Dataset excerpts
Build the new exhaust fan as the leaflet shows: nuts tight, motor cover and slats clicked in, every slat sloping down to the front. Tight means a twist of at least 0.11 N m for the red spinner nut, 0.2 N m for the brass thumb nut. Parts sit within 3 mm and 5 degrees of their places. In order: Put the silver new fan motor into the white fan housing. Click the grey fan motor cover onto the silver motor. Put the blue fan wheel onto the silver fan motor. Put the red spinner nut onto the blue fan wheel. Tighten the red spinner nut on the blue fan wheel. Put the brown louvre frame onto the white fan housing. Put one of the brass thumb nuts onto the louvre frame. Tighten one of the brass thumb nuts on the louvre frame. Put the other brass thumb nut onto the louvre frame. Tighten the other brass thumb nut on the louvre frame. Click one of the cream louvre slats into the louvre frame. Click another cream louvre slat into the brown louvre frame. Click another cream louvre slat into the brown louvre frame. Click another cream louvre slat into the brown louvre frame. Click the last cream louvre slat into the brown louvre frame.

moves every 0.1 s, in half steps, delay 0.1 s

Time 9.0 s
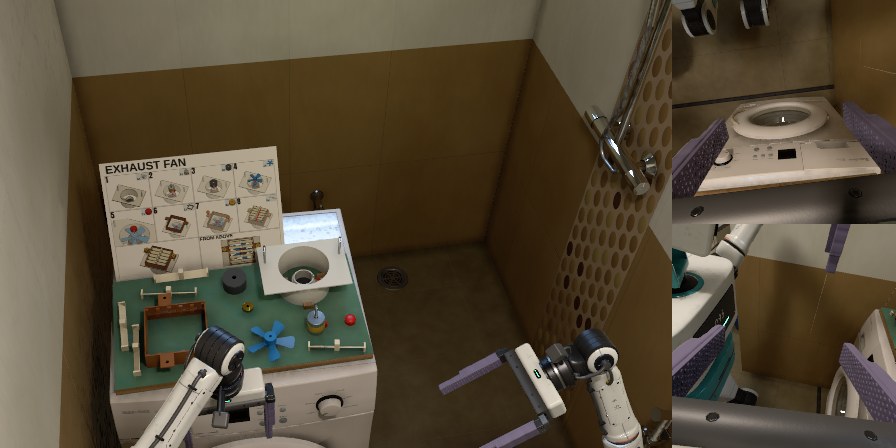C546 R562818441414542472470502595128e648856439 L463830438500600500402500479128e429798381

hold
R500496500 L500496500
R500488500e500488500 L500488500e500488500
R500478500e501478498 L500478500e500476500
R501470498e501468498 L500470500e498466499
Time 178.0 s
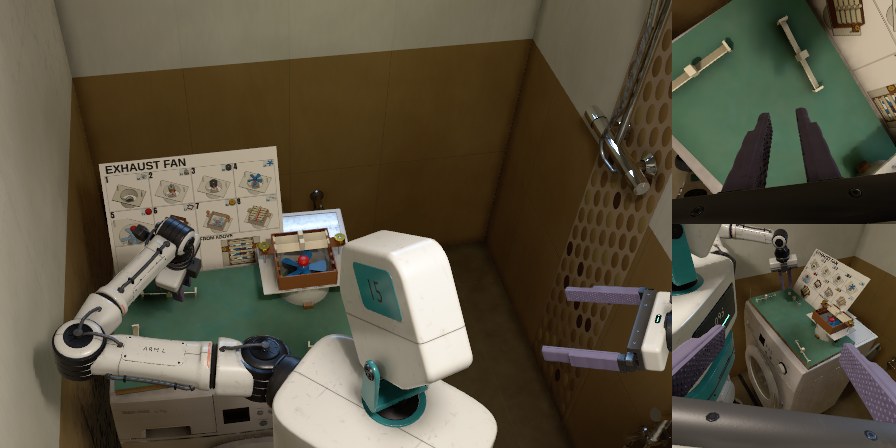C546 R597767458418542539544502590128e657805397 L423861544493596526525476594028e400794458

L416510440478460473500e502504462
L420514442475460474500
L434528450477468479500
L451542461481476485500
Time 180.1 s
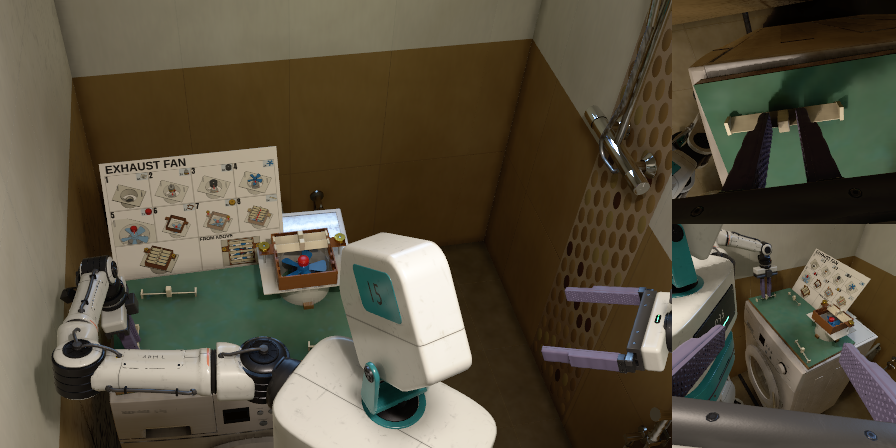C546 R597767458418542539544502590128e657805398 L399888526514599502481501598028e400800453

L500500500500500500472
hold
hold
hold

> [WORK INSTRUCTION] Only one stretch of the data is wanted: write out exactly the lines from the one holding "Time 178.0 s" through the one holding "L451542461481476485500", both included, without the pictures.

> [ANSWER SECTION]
Time 178.0 s
C546 R597767458418542539544502590128e657805397 L423861544493596526525476594028e400794458

L416510440478460473500e502504462
L420514442475460474500
L434528450477468479500
L451542461481476485500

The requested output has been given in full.